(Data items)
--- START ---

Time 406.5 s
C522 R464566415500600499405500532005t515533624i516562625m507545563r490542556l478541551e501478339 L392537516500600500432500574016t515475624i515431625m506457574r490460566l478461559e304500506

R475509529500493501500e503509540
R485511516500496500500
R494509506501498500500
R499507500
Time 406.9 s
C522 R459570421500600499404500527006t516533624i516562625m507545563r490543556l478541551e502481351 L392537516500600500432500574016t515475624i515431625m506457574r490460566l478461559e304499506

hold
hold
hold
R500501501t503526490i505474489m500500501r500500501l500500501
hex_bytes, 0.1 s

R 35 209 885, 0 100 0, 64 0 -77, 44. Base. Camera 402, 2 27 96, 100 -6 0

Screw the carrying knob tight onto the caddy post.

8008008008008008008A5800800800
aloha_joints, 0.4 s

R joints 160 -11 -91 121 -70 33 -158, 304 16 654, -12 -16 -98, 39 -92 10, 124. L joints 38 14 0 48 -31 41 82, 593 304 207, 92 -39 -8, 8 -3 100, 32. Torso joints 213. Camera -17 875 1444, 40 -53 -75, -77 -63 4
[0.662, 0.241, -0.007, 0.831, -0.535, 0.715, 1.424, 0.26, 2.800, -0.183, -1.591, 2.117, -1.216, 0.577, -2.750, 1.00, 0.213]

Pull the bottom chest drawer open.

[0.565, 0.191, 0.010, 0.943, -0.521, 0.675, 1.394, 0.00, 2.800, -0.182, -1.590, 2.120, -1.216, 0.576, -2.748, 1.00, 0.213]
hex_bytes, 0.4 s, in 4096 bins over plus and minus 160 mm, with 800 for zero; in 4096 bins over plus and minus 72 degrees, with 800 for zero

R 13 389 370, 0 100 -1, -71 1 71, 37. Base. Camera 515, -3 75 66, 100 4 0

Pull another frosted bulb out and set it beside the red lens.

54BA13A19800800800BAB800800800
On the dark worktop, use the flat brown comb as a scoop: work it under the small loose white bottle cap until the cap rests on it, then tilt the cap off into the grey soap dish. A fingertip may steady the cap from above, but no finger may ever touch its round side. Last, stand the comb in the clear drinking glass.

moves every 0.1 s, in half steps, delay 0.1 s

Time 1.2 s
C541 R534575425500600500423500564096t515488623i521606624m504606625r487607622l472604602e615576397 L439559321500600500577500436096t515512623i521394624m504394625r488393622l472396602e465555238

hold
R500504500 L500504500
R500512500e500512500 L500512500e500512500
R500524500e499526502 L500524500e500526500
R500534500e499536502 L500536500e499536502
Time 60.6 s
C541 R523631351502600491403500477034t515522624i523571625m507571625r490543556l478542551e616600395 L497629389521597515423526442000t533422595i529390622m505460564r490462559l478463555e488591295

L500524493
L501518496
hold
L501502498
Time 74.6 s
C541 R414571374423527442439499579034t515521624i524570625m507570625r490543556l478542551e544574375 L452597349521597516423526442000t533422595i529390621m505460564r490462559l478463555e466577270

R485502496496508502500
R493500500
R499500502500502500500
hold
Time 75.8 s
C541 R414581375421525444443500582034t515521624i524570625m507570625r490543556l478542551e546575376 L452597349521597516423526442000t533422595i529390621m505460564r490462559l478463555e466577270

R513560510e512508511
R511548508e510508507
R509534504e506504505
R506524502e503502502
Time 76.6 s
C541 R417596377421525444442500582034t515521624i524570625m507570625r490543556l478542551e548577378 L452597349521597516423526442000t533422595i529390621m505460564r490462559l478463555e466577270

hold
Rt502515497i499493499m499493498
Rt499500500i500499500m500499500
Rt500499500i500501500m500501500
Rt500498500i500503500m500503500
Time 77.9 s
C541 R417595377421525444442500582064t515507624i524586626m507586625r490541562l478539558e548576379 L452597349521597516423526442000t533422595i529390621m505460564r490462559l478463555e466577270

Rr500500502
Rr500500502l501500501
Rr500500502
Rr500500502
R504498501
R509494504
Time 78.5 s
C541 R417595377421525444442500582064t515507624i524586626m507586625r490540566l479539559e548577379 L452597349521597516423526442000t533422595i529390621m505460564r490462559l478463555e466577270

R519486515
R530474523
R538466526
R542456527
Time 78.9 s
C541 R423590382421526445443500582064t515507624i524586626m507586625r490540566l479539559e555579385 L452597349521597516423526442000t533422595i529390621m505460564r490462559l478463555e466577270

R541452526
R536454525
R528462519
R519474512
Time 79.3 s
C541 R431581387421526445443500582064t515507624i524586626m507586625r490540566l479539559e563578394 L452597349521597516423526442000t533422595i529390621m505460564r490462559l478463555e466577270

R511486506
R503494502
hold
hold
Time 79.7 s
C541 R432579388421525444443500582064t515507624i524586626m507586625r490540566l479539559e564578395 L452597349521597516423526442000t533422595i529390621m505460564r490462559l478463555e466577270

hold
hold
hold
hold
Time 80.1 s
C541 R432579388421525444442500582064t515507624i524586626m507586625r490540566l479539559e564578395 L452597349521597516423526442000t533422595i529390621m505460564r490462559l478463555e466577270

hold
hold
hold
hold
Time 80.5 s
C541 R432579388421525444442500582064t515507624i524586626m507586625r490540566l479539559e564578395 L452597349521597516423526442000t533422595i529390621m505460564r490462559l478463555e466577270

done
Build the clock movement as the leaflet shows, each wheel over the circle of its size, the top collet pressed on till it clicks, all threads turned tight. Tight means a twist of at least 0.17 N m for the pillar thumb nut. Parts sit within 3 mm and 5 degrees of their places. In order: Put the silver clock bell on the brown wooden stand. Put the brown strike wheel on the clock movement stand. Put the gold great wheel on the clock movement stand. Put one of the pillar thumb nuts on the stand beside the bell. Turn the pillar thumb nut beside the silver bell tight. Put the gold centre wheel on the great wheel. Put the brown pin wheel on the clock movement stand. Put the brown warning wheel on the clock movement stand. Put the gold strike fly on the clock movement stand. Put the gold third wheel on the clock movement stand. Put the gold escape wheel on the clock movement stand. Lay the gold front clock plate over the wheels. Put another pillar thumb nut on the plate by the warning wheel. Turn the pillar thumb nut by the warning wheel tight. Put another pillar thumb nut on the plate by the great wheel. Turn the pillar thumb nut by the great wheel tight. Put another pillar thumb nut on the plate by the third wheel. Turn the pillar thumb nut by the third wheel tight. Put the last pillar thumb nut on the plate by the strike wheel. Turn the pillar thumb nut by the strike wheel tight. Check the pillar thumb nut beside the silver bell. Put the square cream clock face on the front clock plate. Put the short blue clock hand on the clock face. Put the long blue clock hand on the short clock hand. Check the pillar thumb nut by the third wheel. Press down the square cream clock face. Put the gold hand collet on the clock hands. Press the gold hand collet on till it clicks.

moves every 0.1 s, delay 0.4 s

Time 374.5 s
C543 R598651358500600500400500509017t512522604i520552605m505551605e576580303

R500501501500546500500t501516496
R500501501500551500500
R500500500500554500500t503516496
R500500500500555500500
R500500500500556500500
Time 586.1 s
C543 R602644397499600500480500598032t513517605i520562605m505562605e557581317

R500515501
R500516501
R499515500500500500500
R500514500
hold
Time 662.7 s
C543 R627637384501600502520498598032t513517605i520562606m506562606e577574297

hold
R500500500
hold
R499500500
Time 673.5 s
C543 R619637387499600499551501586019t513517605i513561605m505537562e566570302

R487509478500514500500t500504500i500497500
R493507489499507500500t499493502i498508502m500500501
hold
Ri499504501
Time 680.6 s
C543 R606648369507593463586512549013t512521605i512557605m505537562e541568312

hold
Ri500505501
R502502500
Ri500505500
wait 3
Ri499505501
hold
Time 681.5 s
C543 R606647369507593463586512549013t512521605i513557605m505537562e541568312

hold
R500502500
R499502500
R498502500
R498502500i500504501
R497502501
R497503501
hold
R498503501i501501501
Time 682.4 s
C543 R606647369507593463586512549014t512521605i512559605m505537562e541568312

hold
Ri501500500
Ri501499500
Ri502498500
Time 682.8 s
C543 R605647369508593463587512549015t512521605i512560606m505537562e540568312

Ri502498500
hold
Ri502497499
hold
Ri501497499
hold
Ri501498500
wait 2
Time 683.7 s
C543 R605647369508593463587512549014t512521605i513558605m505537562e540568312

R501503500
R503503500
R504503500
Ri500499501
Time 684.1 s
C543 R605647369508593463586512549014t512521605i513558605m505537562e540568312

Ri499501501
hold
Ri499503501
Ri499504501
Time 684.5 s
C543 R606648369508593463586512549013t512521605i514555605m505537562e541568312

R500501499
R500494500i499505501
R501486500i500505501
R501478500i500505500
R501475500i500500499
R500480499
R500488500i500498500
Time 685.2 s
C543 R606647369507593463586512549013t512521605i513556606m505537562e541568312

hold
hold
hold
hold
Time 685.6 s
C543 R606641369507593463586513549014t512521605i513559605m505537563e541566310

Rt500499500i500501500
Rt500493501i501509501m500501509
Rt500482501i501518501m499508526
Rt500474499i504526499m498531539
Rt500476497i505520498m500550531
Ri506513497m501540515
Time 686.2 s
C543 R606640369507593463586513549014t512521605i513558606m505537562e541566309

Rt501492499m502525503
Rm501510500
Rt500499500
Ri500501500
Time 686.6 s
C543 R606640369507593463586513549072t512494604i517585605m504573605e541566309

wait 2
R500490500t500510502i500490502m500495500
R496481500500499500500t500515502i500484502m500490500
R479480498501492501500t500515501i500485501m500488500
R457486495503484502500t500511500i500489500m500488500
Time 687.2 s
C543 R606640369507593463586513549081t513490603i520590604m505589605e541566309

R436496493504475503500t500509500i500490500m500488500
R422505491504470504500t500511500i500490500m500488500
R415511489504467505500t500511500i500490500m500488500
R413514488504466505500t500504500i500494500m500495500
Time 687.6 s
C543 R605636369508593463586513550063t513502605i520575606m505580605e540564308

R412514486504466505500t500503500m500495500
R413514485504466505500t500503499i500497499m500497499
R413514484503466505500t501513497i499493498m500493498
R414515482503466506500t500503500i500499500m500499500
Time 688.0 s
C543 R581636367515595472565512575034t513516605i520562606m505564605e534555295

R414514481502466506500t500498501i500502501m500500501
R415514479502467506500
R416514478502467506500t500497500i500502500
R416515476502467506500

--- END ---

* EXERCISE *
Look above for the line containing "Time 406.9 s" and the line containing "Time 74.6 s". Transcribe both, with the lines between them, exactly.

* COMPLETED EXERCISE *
Time 406.9 s
C522 R459570421500600499404500527006t516533624i516562625m507545563r490543556l478541551e502481351 L392537516500600500432500574016t515475624i515431625m506457574r490460566l478461559e304499506

hold
hold
hold
R500501501t503526490i505474489m500500501r500500501l500500501
hex_bytes, 0.1 s

R 35 209 885, 0 100 0, 64 0 -77, 44. Base. Camera 402, 2 27 96, 100 -6 0

Screw the carrying knob tight onto the caddy post.

8008008008008008008A5800800800
aloha_joints, 0.4 s

R joints 160 -11 -91 121 -70 33 -158, 304 16 654, -12 -16 -98, 39 -92 10, 124. L joints 38 14 0 48 -31 41 82, 593 304 207, 92 -39 -8, 8 -3 100, 32. Torso joints 213. Camera -17 875 1444, 40 -53 -75, -77 -63 4
[0.662, 0.241, -0.007, 0.831, -0.535, 0.715, 1.424, 0.26, 2.800, -0.183, -1.591, 2.117, -1.216, 0.577, -2.750, 1.00, 0.213]

Pull the bottom chest drawer open.

[0.565, 0.191, 0.010, 0.943, -0.521, 0.675, 1.394, 0.00, 2.800, -0.182, -1.590, 2.120, -1.216, 0.576, -2.748, 1.00, 0.213]
hex_bytes, 0.4 s, in 4096 bins over plus and minus 160 mm, with 800 for zero; in 4096 bins over plus and minus 72 degrees, with 800 for zero

R 13 389 370, 0 100 -1, -71 1 71, 37. Base. Camera 515, -3 75 66, 100 4 0

Pull another frosted bulb out and set it beside the red lens.

54BA13A19800800800BAB800800800
On the dark worktop, use the flat brown comb as a scoop: work it under the small loose white bottle cap until the cap rests on it, then tilt the cap off into the grey soap dish. A fingertip may steady the cap from above, but no finger may ever touch its round side. Last, stand the comb in the clear drinking glass.

moves every 0.1 s, in half steps, delay 0.1 s

Time 1.2 s
C541 R534575425500600500423500564096t515488623i521606624m504606625r487607622l472604602e615576397 L439559321500600500577500436096t515512623i521394624m504394625r488393622l472396602e465555238

hold
R500504500 L500504500
R500512500e500512500 L500512500e500512500
R500524500e499526502 L500524500e500526500
R500534500e499536502 L500536500e499536502
Time 60.6 s
C541 R523631351502600491403500477034t515522624i523571625m507571625r490543556l478542551e616600395 L497629389521597515423526442000t533422595i529390622m505460564r490462559l478463555e488591295

L500524493
L501518496
hold
L501502498
Time 74.6 s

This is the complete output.